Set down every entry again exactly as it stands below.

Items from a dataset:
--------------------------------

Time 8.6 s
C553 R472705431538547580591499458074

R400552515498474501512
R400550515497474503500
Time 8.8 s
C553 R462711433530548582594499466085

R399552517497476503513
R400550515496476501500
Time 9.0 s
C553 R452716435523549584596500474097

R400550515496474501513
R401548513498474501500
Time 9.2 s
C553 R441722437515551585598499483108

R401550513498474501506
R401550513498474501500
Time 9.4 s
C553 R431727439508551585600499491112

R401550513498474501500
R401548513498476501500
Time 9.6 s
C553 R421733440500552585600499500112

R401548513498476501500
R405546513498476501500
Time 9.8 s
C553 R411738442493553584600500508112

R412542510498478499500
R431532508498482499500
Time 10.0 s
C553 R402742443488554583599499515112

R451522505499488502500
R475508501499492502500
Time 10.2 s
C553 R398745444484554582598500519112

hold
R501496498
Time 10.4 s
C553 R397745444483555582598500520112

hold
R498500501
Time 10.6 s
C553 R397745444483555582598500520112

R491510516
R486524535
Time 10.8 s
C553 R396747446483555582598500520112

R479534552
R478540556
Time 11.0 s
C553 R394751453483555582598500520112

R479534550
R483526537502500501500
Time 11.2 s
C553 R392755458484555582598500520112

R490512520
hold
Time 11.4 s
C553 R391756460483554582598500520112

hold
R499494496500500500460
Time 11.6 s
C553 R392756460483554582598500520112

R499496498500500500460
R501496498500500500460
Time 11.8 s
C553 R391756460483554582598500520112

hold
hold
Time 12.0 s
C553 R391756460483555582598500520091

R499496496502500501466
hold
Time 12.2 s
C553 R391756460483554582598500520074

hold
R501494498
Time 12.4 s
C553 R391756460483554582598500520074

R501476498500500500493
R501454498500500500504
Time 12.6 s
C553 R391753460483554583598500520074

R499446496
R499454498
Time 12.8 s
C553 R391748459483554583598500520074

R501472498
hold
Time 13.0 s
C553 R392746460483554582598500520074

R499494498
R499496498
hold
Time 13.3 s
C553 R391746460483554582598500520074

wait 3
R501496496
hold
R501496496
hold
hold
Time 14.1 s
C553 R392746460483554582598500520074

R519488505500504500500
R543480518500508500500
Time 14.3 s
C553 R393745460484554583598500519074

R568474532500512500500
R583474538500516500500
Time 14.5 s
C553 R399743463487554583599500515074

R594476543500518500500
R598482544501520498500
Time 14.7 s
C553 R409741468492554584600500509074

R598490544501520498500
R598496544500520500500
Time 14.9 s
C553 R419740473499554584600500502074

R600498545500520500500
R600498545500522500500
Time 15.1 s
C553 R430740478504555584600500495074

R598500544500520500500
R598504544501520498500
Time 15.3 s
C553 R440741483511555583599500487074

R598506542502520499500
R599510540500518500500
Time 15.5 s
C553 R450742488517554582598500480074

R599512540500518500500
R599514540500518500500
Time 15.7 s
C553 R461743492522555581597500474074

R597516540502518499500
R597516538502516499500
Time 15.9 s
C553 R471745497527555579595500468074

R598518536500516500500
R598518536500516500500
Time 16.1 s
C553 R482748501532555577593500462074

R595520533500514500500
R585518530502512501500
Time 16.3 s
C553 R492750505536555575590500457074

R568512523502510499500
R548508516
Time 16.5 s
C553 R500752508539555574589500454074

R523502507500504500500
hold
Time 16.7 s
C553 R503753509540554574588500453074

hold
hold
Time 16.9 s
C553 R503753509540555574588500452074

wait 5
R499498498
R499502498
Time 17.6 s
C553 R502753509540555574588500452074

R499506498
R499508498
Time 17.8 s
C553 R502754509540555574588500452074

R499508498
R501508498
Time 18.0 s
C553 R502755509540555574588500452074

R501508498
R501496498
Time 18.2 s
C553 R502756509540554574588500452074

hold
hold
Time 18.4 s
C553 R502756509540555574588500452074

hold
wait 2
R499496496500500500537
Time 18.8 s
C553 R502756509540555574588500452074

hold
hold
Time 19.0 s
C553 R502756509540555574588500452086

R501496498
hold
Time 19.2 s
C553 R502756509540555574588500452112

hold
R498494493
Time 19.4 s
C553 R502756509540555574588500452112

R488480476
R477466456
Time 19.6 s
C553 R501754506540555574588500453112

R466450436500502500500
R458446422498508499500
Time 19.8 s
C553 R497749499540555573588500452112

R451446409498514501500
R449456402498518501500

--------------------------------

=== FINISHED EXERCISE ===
Time 8.6 s
C553 R472705431538547580591499458074

R400552515498474501512
R400550515497474503500
Time 8.8 s
C553 R462711433530548582594499466085

R399552517497476503513
R400550515496476501500
Time 9.0 s
C553 R452716435523549584596500474097

R400550515496474501513
R401548513498474501500
Time 9.2 s
C553 R441722437515551585598499483108

R401550513498474501506
R401550513498474501500
Time 9.4 s
C553 R431727439508551585600499491112

R401550513498474501500
R401548513498476501500
Time 9.6 s
C553 R421733440500552585600499500112

R401548513498476501500
R405546513498476501500
Time 9.8 s
C553 R411738442493553584600500508112

R412542510498478499500
R431532508498482499500
Time 10.0 s
C553 R402742443488554583599499515112

R451522505499488502500
R475508501499492502500
Time 10.2 s
C553 R398745444484554582598500519112

hold
R501496498
Time 10.4 s
C553 R397745444483555582598500520112

hold
R498500501
Time 10.6 s
C553 R397745444483555582598500520112

R491510516
R486524535
Time 10.8 s
C553 R396747446483555582598500520112

R479534552
R478540556
Time 11.0 s
C553 R394751453483555582598500520112

R479534550
R483526537502500501500
Time 11.2 s
C553 R392755458484555582598500520112

R490512520
hold
Time 11.4 s
C553 R391756460483554582598500520112

hold
R499494496500500500460
Time 11.6 s
C553 R392756460483554582598500520112

R499496498500500500460
R501496498500500500460
Time 11.8 s
C553 R391756460483554582598500520112

hold
hold
Time 12.0 s
C553 R391756460483555582598500520091

R499496496502500501466
hold
Time 12.2 s
C553 R391756460483554582598500520074

hold
R501494498
Time 12.4 s
C553 R391756460483554582598500520074

R501476498500500500493
R501454498500500500504
Time 12.6 s
C553 R391753460483554583598500520074

R499446496
R499454498
Time 12.8 s
C553 R391748459483554583598500520074

R501472498
hold
Time 13.0 s
C553 R392746460483554582598500520074

R499494498
R499496498
hold
Time 13.3 s
C553 R391746460483554582598500520074

wait 3
R501496496
hold
R501496496
hold
hold
Time 14.1 s
C553 R392746460483554582598500520074

R519488505500504500500
R543480518500508500500
Time 14.3 s
C553 R393745460484554583598500519074

R568474532500512500500
R583474538500516500500
Time 14.5 s
C553 R399743463487554583599500515074

R594476543500518500500
R598482544501520498500
Time 14.7 s
C553 R409741468492554584600500509074

R598490544501520498500
R598496544500520500500
Time 14.9 s
C553 R419740473499554584600500502074

R600498545500520500500
R600498545500522500500
Time 15.1 s
C553 R430740478504555584600500495074

R598500544500520500500
R598504544501520498500
Time 15.3 s
C553 R440741483511555583599500487074

R598506542502520499500
R599510540500518500500
Time 15.5 s
C553 R450742488517554582598500480074

R599512540500518500500
R599514540500518500500
Time 15.7 s
C553 R461743492522555581597500474074

R597516540502518499500
R597516538502516499500
Time 15.9 s
C553 R471745497527555579595500468074

R598518536500516500500
R598518536500516500500
Time 16.1 s
C553 R482748501532555577593500462074

R595520533500514500500
R585518530502512501500
Time 16.3 s
C553 R492750505536555575590500457074

R568512523502510499500
R548508516
Time 16.5 s
C553 R500752508539555574589500454074

R523502507500504500500
hold
Time 16.7 s
C553 R503753509540554574588500453074

hold
hold
Time 16.9 s
C553 R503753509540555574588500452074

wait 5
R499498498
R499502498
Time 17.6 s
C553 R502753509540555574588500452074

R499506498
R499508498
Time 17.8 s
C553 R502754509540555574588500452074

R499508498
R501508498
Time 18.0 s
C553 R502755509540555574588500452074

R501508498
R501496498
Time 18.2 s
C553 R502756509540554574588500452074

hold
hold
Time 18.4 s
C553 R502756509540555574588500452074

hold
wait 2
R499496496500500500537
Time 18.8 s
C553 R502756509540555574588500452074

hold
hold
Time 19.0 s
C553 R502756509540555574588500452086

R501496498
hold
Time 19.2 s
C553 R502756509540555574588500452112

hold
R498494493
Time 19.4 s
C553 R502756509540555574588500452112

R488480476
R477466456
Time 19.6 s
C553 R501754506540555574588500453112

R466450436500502500500
R458446422498508499500
Time 19.8 s
C553 R497749499540555573588500452112

R451446409498514501500
R449456402498518501500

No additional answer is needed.